I'm completely against marriage now, the financial price you pay (on top of the emotional one) isn't worth it. The laws are messed up, if it was a fair system the person wanting the divorce would pay for wanting to end what's supposed to be a 'till death do us apart' contract. Not the other way around.

It makes sense financially for the somewhat rare case of a person who is otherwise ineligible for SS.

OP, I would try and get happy but realize grass is not always greener etc. I make big attempts to try suggestions from my wife for things I would not normally do and try to maintain a good attitude about it.

We passed a sign on the street for a business which said "My wife wanted a puppy and I didn't. We compromised and got a puppy."
 
It is healthier for both people to have some separate interests, friends, etc. It can be stifling to be together all the time. I would definitely ask her if she wants to move back to the Bay Area.
 
I must admit that I have a hard time with the "do your thing and I'll do mine". Up until now, we have been like 2 peas in a pod and have always done everything together. I feel strange about the idea of traveling solo for example. But I am heartened to see that it works for a lot of people here. I hope that we can regain our individualities without breaking the bond between us.

This I see as a big red flag. Let her do her thing with her friends even if you’re not the social type and if all you did was stay home and watch TV. I know of what I speak. If my husband insisted that I couldn’t do all the things I do alone or with friends of which he has no interest, I don’t think I could stand for that. Please, if you value your marriage and finances and want to stay together, get used to being on your own while she does her stuff. Maybe express to her that you’re willing to accept that. It might be what she wants to hear.
 
It is healthier for both people to have some separate interests, friends, etc. It can be stifling to be together all the time.

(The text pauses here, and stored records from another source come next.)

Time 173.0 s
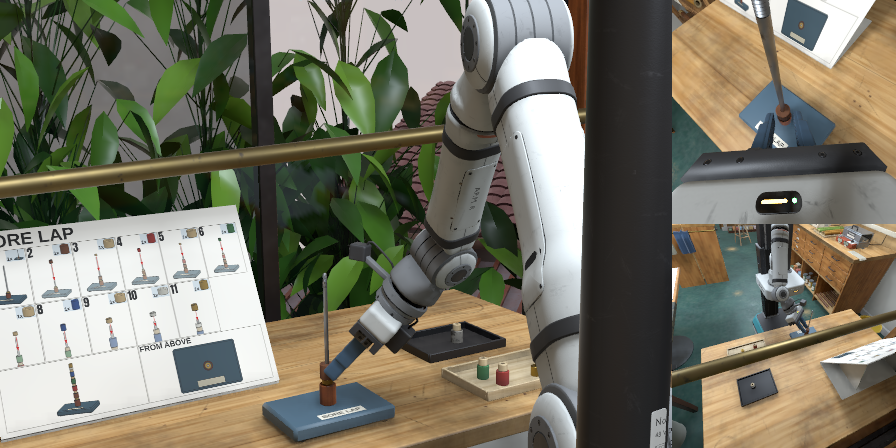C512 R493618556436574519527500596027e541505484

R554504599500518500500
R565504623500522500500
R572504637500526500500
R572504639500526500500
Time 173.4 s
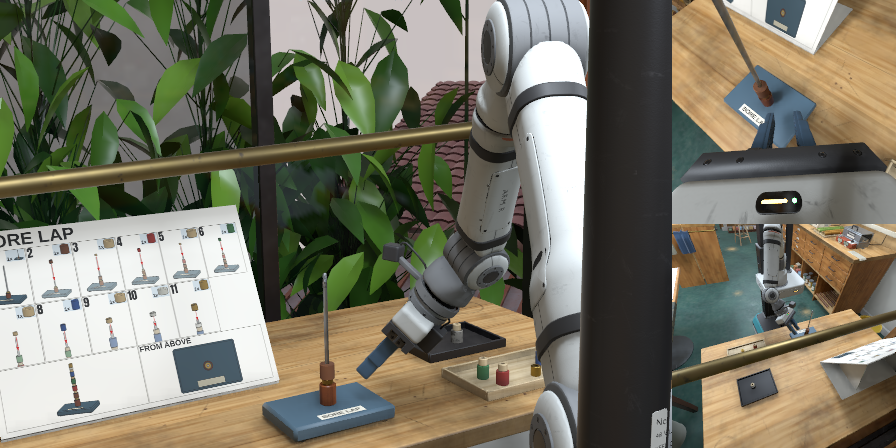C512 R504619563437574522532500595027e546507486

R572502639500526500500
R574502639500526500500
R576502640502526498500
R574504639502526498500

I would definitely ask her if she wants to move back to the Bay Area.



I agree. I am always suspicious when I see couples that appear inseparable. My guess is those marriage don’t last as long as the couples who have their own interests.
 
Because you allow it. The media has brainwashed us. Compromises should work both ways not one.

I think it was (mainly) a joke.
 
This I see as a big red flag. Let her do her thing with her friends even if you’re not the social type and if all you did was stay home and watch TV. I know of what I speak. If my husband insisted that I couldn’t do all the things I do alone or with friends of which he has no interest, I don’t think I could stand for that. Please, if you value your marriage and finances and want to stay together, get used to being on your own while she does her stuff. Maybe express to her that you’re willing to accept that. It might be what she wants to hear.


Who said that I insisted that she could not see her friends? She asks for more space and I am giving it to her. She goes out with her friend(s) 3-4 nights a week and she is going on vacation with them at the end of the month. She'd probably need to move out to get more space.
 
Because you allow it. The media has brainwashed us. Compromises should work both ways not one.

That's my view as well. A "you do you and I do me" kind of marriage is not going to work for me (and that's not what we agreed to 17 years ago). When we got married, my FIL told me "remember: happy wife happy life". I didn't know if he was joking (and he could not apparently take his own advice because he still got divorced).
 
I agree. I am always suspicious when I see couples that appear inseparable. My guess is those marriage don’t last as long as the couples who have their own interests.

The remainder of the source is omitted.